エミリアの遺体を腐敗を遅らせるため冷氷室へと運ばせた。
遺体の身を清め死に化粧を施してやりたいが、エミリアの死の真相が分かるまではそれも出来ない。
俺はエミリアの死の真相を知る手がかりがほしくて、悪いと思いながらエミリアの部屋に入ってヒントを探した。
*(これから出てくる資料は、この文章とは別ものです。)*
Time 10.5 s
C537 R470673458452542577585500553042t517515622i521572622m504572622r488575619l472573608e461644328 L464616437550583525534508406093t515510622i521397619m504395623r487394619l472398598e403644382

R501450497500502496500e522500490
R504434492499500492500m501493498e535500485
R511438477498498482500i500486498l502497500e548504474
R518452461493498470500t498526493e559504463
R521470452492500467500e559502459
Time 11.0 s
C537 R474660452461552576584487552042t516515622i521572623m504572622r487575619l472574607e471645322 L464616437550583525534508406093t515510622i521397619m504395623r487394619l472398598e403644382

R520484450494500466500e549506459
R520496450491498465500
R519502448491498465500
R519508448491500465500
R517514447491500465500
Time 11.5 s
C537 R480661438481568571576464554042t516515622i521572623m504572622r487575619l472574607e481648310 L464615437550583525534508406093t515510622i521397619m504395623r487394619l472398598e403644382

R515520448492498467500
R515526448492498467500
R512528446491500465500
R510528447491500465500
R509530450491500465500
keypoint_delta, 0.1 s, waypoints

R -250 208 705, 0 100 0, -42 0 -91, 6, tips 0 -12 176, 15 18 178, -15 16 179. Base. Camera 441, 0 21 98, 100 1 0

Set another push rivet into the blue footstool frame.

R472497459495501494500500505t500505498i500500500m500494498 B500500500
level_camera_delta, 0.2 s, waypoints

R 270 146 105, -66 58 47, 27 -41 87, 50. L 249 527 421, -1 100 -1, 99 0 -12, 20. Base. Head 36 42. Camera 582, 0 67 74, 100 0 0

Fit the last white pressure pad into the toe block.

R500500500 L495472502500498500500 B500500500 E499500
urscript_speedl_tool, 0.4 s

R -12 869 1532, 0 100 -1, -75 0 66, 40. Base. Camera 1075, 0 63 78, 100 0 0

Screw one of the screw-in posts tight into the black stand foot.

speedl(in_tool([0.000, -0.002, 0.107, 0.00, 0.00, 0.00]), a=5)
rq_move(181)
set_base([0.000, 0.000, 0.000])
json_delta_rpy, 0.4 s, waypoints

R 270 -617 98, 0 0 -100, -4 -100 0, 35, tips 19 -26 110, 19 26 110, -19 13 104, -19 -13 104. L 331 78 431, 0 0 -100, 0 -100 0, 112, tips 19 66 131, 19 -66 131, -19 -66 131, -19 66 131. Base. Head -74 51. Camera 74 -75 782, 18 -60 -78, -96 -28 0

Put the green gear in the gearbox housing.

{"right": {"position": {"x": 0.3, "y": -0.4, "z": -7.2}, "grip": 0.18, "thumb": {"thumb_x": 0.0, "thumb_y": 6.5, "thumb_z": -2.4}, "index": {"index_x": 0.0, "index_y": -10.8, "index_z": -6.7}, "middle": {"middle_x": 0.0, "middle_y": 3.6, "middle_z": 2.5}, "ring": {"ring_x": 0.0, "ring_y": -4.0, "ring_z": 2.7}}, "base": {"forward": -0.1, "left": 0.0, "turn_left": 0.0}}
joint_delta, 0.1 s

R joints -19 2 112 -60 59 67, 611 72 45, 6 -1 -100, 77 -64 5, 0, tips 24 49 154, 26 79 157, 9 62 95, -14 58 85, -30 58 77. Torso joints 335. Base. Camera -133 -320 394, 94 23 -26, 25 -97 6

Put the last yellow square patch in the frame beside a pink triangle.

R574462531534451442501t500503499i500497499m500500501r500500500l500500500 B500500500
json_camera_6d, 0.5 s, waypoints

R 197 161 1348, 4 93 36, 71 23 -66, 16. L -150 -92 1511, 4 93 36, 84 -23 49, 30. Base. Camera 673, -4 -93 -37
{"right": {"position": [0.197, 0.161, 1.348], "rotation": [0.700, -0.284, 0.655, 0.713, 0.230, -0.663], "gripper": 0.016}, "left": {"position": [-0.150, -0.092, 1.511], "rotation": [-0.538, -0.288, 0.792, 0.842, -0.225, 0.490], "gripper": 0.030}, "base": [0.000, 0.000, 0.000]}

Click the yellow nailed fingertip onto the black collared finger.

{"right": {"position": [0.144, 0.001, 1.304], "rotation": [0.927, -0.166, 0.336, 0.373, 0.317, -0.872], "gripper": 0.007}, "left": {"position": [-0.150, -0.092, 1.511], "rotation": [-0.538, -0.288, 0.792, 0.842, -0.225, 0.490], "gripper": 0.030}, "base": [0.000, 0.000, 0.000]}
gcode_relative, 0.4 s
鍵のかかった引き出しに日記が入っているのをみつけた。
日記にはエミリアが王太子の仕事と王太子の宿題を押し付けられ手柄は全て王太子に横取りされたこと、王太子と顔を合わせるたびに罵声を浴びせられていたこと、男爵令嬢をいじめた濡れ衣を着せられ学園で孤立していることなどが綴られていた。
日記にはところどころ涙で出来たと思われるしみがあった。
王太子への怒りがふつふつと湧いてきた。よくも私の大切な義妹を虐げてくれたな……!
それと同時に義妹の苦しみに気づいてやれなかった己自身に対しても激しい怒りを覚えた。
こんなことになるなら、もっともエミリアの側にいて見守っていればよかった。もっとエミリアの話を聞いていればよかった。
義父母にもエミリアの日記を見せた、二人とも涙を流しエミリアを王太子の婚約者にしたことを後悔していた。
義父母は卒業パーティーの日、王太子が迎えに来なかったことを話してくれた。
エミリアは義父母に「王太子殿下はお忙しいので卒業パーティーには出席しない」と伝えていたらしい。義父母に心配をかけないように、エミリアなりに気を使っていたのだろう。
エミリアの苦しみにもっと早くに気づいてやれたならこんなことにならなかった……そんな思いで胸が締め付けられた。
そんな俺たちの元に王家から追い打ちをかけるように酷い知らせが届くことになる。